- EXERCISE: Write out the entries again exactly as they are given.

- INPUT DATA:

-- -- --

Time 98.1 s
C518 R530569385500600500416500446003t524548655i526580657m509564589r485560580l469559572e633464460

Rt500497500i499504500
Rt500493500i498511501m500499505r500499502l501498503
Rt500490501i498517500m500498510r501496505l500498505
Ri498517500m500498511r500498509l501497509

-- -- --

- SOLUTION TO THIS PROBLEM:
Time 98.1 s
C518 R530569385500600500416500446003t524548655i526580657m509564589r485560580l469559572e633464460

Rt500497500i499504500
Rt500493500i498511501m500499505r500499502l501498503
Rt500490501i498517500m500498510r501496505l500498505
Ri498517500m500498511r500498509l501497509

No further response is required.